El interés de los fabricantes de coches estadounidenses es dirigir a México, fundamentalmente, la producción de los utilitarios más pequeños. El motivo: la mano de obra es mucho más barata –esa ha sido la mayor arma del país latinoamericano para competir, sobre todo, frente a los países asiáticos– y los márgenes resultantes son mayores. En este caso se trata de un Ford crossover o SUV impulsado únicamente por un motor eléctrico que tiene una autonomía de 480 kilómetros sin necesidad de recargar sus baterías. El plan de la firma con sede en Dearborn es que las primeras unidades empiecen a ensamblarse en el verano de 2020 en la fábrica que opera en Cuautitlán (Estado de México), en lugar de Flat Rock (Michigan).

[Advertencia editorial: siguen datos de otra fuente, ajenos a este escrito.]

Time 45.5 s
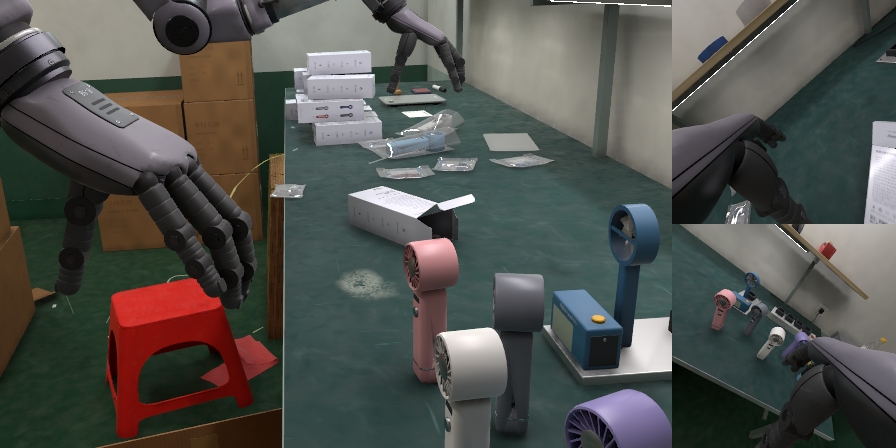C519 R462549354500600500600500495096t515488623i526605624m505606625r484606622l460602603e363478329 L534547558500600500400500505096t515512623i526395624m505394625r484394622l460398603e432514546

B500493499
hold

En una nota, la dirección de Ford busca de esta manera que el nuevo vehículo llegue a potenciales clientes globales de una manera más efectiva. México, de hecho, se utiliza también como principal plataforma de los gigantes automovilísticos estadounidenses para distribuir sus vehículos a escala internacional, aprovechando así el enorme abanico de acuerdos comerciales (12 con 46 países) firmado por el país latinoamericano. La demanda de coches de tipo crossover está creciendo, no solo en EE UU sino también en el resto de América y en Europa, a medida que los clientes optan por ellos para sustituir a los utilitarios de tamaño medio.
El anuncio supone un giro de 180 grados en los planes y un revés para la Administración Trump en plena renegociación del Tratado de Libre Comercio de América del Norte (TLC), que quiere inhibir cualquier nueva inversión estadounidense en el vecino sureño. El sector automotriz es, quizá, el que más se juega en la actualización del mayor acuerdo de libre cambio del planeta. En la actualidad, es el mayor catalizador del comercio trilateral y el mayor responsable del abultado déficit comercial estadounidense con México. Si fracasa, por tanto, la automovilística también sería la industria más afectada aunque sus efectos llevarían tiempo en materializarse porque el cambio en la producción no es fácil y los desembolsos en plantas producción en México han sido muy altos en las dos últimas décadas.
La decisión de Ford Motor de trasladar esta línea a México, sin embargo, hacer pensar que el pacto es factible pese a las diferencias. Siempre y cuando EE UU no acompañase su potencial salida del TLC de una salida de la Organización Mundial del Comercio (OMC), el árbitro que regula todas las transacciones a escala global, la mayoría de expertos coinciden en que los intercambios apenas se verían afectados: el diferencial de costes de mano de obra entre México y EE UU es tan amplio y las cadenas de producción están tan integradas en toda la región, que las automotrices preferirían pagar el nuevo arancel y seguir adelante con su producción en el país norteamericano.
En enero, justo después de comunicar el abandono de una inversión de 1.600 millones de dólares en San Luis Potosí (centro de México) para contentar a Trump, la automotriz anunció el desembolso de 700 millones en el desarrollo de su planta de Flat Rock para que también pudiese producir vehículos eléctricos. Aunque pierda una parte del dinero –la que ya haya destinado a la transformación de su fábrica en Michigan–, la empresa gana por otro lado: hace más rentable la producción de un tipo de vehículo, el eléctrico, que sigue arrojando números rojos en las cuentas de resultados de casi todas las firmas automovilísticas del planeta.
Ford Motor está dirigida desde mayo por James Hackett, que tomó el relevo de Mark Fields –en cuyo mandato, la compañía decidió la cancelación de sus multimillonarios planes de inversión en México–. Al trasladar la producción del vehículo eléctrico, la compañía trata de destinar más recursos al desarrollo del coche autónomo, donde se está concentrado la gran batalla de la movilidad para las próximas décadas. La compañía de Michigan piensa que la oportunidad en ese segmento emergente es mayor de la que pensaron. También que sus planes de reducir su exposición a México son revisables en solo cuestión de meses.